La Comunidad de Madrid, encrucijada de caminos de la Península Ibérica merced a su estratégica situación, mantiene evidencias de estos trazados históricos, tanto por los vestigios de calzadas romanas, como de los “caminos reales”, que partían de la capital del Reino para dirigirse a otros puntos de la geografía española.

También las Cañadas Reales y las demás vías pecuarias son caminos históricos que, desde la Edad Media, están protegidos, atesorando la rica herencia de la cultura pastoril de la Península Ibérica.
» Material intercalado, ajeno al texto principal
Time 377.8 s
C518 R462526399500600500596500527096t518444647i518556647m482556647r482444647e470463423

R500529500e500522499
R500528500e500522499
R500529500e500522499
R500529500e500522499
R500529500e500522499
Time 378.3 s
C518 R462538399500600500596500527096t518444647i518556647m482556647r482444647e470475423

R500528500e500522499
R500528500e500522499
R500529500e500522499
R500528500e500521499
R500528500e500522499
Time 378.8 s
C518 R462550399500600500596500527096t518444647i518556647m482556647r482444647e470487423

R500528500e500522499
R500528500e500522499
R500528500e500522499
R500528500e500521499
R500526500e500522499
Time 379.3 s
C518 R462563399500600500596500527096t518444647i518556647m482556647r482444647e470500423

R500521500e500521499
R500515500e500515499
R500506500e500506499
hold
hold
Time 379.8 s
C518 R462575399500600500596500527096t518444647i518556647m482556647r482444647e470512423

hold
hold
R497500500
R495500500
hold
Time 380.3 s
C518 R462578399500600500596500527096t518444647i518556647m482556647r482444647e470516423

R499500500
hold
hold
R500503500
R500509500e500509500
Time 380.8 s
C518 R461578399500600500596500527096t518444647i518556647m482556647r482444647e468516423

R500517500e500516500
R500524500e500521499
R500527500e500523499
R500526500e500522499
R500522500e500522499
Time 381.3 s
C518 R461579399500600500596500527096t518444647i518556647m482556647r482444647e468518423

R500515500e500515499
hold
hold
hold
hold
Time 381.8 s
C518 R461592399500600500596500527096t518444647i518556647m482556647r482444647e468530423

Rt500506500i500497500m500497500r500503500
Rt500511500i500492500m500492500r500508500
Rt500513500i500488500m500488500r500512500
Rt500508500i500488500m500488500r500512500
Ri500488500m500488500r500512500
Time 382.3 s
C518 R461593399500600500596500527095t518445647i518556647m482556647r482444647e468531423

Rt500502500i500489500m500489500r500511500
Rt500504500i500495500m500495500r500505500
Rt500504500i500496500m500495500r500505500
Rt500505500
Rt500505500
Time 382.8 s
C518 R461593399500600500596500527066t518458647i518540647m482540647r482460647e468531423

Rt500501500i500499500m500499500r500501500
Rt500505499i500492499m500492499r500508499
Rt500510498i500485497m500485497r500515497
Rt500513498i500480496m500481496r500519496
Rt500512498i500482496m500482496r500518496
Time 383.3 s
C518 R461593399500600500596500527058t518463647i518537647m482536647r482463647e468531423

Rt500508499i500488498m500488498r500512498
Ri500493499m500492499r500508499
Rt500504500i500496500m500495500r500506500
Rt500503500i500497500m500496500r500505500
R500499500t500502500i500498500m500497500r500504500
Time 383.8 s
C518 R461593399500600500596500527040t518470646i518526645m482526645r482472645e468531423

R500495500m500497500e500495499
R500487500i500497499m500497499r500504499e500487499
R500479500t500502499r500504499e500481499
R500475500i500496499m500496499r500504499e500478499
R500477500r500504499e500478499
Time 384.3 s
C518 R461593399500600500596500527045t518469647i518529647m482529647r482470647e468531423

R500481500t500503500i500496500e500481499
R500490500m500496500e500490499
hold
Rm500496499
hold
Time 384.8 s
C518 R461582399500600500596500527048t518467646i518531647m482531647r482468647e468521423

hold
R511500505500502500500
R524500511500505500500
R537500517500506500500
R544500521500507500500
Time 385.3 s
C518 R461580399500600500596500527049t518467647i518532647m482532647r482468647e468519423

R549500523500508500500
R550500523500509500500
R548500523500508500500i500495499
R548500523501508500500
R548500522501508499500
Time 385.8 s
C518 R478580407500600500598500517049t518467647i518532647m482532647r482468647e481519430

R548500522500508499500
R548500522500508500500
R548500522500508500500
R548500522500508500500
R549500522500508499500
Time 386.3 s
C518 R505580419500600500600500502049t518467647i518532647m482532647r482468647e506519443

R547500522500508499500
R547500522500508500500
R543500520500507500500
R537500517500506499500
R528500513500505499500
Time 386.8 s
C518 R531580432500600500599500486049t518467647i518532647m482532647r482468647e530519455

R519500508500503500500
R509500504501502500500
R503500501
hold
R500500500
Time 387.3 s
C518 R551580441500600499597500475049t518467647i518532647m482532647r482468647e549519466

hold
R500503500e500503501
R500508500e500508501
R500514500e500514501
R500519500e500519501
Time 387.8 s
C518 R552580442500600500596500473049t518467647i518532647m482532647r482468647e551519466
A lo largo de su trazado están jalonados con ermitas, castillos, puentes, molinos, yacimientos arqueológicos o paleontológicos muchos de ellos declarados Bienes de Interés Cultural (BICs), por lo que estas vías pecuarias podrían ser objeto de su declaración como Vías de Interés Cultural y obtener así un mayor reconocimiento y beneficiarse de un régimen de protección adicional.

Por último la Ley 10/1998, de Patrimonio Histórico de la Comunidad de Madrid, en su Disposición Adicional Segunda incluye dentro de los bienes a los que otorga un régimen de protección a los caminos históricos de más con más de cien años de antigüedad, circunstancia que concurre en la práctica totalidad de la Red de Vías Pecuarias de la Comunidad de Madrid.